Ook tijdens de onderhandelingen heeft Nederland zich als bruggenbouwer opgesteld en bij verschillende gelegenheden en in verschillende samenstellingen partijen bij elkaar gebracht. NPDI en de Vienna Group of 10 (VG10) waren nuttige coördinatiemechanismen en dienden als versterker van de Nederlandse positie. Veel door NPDI en VG10 opgestelde formuleringen zijn overgenomen in het concept-slotdocument. NPDI heeft vooral ingezet op specifiekere rapportageverplichtingen voor kernwapenstaten. Dit is door de kernwapenstaten geaccepteerd. Via deze rapportage wordt bijgedragen aan meer transparantie over ontwapening. Dankzij zijn actieve opstelling werd Nederland in de laatste week uitgenodigd deel te nemen aan de tekstonderhandelingen in een kleinere groep van ongeveer twintig landen.

Vervolgstappen

Bij gebrek aan een nieuw slotdocument blijft het Actieplan van 2010 ons kompas. Het concept-slotdocument is weliswaar niet aangenomen, maar bevat op onderdelen nuttige compromissen waarop kan worden voortgeborduurd.

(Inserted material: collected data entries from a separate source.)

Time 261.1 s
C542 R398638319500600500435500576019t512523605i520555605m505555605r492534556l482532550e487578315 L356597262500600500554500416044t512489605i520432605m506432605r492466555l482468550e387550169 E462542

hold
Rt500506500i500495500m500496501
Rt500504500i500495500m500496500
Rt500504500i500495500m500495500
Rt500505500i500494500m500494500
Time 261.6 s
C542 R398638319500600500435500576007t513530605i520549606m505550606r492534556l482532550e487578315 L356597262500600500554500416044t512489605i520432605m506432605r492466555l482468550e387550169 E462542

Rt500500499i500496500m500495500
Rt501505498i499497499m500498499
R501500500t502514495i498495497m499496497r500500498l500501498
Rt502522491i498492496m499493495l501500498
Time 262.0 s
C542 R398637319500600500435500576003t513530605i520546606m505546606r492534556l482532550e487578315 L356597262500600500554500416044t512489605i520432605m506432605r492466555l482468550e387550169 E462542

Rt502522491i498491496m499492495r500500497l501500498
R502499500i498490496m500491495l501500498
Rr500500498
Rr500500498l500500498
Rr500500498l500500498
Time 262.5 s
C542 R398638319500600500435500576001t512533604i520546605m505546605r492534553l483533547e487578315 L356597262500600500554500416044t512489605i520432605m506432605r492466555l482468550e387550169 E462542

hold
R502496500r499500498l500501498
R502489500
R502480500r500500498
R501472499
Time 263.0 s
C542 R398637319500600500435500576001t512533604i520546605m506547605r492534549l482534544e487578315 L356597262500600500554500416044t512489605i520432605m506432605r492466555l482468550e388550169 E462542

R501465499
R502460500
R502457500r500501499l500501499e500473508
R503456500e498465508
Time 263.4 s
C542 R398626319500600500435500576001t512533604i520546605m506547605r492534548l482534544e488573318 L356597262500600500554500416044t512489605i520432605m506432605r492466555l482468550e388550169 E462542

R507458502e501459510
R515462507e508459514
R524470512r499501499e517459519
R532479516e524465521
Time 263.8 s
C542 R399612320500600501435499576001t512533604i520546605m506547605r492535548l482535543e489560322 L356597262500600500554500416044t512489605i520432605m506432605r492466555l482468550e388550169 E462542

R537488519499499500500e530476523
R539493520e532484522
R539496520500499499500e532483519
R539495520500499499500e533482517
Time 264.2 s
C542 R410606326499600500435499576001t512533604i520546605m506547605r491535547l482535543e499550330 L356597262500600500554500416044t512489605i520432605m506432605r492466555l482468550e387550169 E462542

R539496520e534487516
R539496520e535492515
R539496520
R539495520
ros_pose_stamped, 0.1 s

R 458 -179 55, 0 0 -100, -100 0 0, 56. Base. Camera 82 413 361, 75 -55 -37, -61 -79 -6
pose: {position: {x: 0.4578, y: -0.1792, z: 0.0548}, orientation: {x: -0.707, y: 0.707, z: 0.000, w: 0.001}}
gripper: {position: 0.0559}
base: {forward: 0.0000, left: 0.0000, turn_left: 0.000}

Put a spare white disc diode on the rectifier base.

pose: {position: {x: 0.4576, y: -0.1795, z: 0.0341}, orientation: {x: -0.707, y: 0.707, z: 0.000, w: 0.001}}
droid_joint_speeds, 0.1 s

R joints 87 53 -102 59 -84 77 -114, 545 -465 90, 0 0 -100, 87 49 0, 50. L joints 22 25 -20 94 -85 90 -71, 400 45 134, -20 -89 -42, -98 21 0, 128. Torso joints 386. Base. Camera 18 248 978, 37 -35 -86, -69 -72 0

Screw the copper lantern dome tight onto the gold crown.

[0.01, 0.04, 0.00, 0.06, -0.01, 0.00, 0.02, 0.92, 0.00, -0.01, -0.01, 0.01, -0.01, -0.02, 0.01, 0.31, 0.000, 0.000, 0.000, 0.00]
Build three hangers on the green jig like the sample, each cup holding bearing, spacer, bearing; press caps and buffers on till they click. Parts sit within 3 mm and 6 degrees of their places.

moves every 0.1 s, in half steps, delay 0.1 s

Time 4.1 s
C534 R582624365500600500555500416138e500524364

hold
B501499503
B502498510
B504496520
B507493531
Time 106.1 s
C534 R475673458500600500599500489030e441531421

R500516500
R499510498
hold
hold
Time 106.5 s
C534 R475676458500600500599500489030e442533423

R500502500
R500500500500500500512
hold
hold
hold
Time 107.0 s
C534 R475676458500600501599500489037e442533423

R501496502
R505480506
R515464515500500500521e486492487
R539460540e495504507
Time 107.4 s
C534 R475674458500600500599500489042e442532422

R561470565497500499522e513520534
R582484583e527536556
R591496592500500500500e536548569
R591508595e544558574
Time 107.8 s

Nederland zal de bestaande inzet op ontwapening blijven voortzetten en zal ook de rol van bruggenbouwer blijven spelen. Door de gegroeide verdeeldheid in de internationale gemeenschap is dit moeilijker geworden, maar des te noodzakelijker. Het kabinet zal zich blijven inzetten om betekenisvolle stappen te zetten die kunnen resulteren in bouwstenen voor ontwapening. Voorbeelden hiervan zijn actieve steun aan het Amerikaanse initiatief voor ontwapeningsverificatie en continuering van de NPDI-dialoog met de kernwapenstaten over rapportages.